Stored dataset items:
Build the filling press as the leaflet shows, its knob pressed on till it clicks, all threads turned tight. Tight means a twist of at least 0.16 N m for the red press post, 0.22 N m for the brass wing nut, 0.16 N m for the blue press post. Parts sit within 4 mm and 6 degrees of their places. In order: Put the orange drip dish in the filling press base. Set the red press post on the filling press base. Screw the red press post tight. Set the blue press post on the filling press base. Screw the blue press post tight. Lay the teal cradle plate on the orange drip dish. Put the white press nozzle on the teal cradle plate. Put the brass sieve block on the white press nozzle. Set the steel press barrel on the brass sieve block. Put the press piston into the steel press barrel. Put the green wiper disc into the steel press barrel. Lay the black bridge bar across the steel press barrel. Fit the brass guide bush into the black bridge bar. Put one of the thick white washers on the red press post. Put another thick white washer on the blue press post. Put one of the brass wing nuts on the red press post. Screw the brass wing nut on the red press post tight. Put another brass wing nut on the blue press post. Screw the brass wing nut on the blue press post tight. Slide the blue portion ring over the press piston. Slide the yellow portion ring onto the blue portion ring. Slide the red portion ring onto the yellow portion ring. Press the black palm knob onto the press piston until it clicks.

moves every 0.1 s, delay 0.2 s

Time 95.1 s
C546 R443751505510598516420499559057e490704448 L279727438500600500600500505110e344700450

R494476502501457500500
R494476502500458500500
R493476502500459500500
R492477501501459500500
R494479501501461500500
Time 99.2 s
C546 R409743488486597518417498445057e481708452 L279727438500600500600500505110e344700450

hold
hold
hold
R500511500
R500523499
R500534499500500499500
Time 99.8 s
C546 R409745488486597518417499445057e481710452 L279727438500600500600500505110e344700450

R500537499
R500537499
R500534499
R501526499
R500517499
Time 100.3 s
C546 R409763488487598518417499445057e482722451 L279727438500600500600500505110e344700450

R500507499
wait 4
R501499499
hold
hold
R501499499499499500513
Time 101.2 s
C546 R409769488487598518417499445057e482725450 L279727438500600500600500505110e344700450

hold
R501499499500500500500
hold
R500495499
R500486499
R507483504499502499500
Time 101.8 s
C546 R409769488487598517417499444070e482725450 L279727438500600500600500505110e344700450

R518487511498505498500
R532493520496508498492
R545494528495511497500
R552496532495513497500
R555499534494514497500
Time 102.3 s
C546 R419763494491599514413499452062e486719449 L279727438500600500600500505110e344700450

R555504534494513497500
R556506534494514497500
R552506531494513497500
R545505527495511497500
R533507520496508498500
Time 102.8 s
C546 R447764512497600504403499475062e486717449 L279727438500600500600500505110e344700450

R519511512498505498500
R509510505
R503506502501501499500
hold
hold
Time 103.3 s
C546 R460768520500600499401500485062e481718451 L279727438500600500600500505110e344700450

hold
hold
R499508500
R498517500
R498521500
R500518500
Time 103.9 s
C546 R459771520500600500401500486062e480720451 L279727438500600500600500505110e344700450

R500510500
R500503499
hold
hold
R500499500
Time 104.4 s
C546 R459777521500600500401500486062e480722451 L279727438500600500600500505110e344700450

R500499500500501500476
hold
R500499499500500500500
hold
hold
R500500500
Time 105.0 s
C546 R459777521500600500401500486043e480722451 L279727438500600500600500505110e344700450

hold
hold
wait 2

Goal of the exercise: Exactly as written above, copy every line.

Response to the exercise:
Build the filling press as the leaflet shows, its knob pressed on till it clicks, all threads turned tight. Tight means a twist of at least 0.16 N m for the red press post, 0.22 N m for the brass wing nut, 0.16 N m for the blue press post. Parts sit within 4 mm and 6 degrees of their places. In order: Put the orange drip dish in the filling press base. Set the red press post on the filling press base. Screw the red press post tight. Set the blue press post on the filling press base. Screw the blue press post tight. Lay the teal cradle plate on the orange drip dish. Put the white press nozzle on the teal cradle plate. Put the brass sieve block on the white press nozzle. Set the steel press barrel on the brass sieve block. Put the press piston into the steel press barrel. Put the green wiper disc into the steel press barrel. Lay the black bridge bar across the steel press barrel. Fit the brass guide bush into the black bridge bar. Put one of the thick white washers on the red press post. Put another thick white washer on the blue press post. Put one of the brass wing nuts on the red press post. Screw the brass wing nut on the red press post tight. Put another brass wing nut on the blue press post. Screw the brass wing nut on the blue press post tight. Slide the blue portion ring over the press piston. Slide the yellow portion ring onto the blue portion ring. Slide the red portion ring onto the yellow portion ring. Press the black palm knob onto the press piston until it clicks.

moves every 0.1 s, delay 0.2 s

Time 95.1 s
C546 R443751505510598516420499559057e490704448 L279727438500600500600500505110e344700450

R494476502501457500500
R494476502500458500500
R493476502500459500500
R492477501501459500500
R494479501501461500500
Time 99.2 s
C546 R409743488486597518417498445057e481708452 L279727438500600500600500505110e344700450

hold
hold
hold
R500511500
R500523499
R500534499500500499500
Time 99.8 s
C546 R409745488486597518417499445057e481710452 L279727438500600500600500505110e344700450

R500537499
R500537499
R500534499
R501526499
R500517499
Time 100.3 s
C546 R409763488487598518417499445057e482722451 L279727438500600500600500505110e344700450

R500507499
wait 4
R501499499
hold
hold
R501499499499499500513
Time 101.2 s
C546 R409769488487598518417499445057e482725450 L279727438500600500600500505110e344700450

hold
R501499499500500500500
hold
R500495499
R500486499
R507483504499502499500
Time 101.8 s
C546 R409769488487598517417499444070e482725450 L279727438500600500600500505110e344700450

R518487511498505498500
R532493520496508498492
R545494528495511497500
R552496532495513497500
R555499534494514497500
Time 102.3 s
C546 R419763494491599514413499452062e486719449 L279727438500600500600500505110e344700450

R555504534494513497500
R556506534494514497500
R552506531494513497500
R545505527495511497500
R533507520496508498500
Time 102.8 s
C546 R447764512497600504403499475062e486717449 L279727438500600500600500505110e344700450

R519511512498505498500
R509510505
R503506502501501499500
hold
hold
Time 103.3 s
C546 R460768520500600499401500485062e481718451 L279727438500600500600500505110e344700450

hold
hold
R499508500
R498517500
R498521500
R500518500
Time 103.9 s
C546 R459771520500600500401500486062e480720451 L279727438500600500600500505110e344700450

R500510500
R500503499
hold
hold
R500499500
Time 104.4 s
C546 R459777521500600500401500486062e480722451 L279727438500600500600500505110e344700450

R500499500500501500476
hold
R500499499500500500500
hold
hold
R500500500
Time 105.0 s
C546 R459777521500600500401500486043e480722451 L279727438500600500600500505110e344700450

hold
hold
wait 2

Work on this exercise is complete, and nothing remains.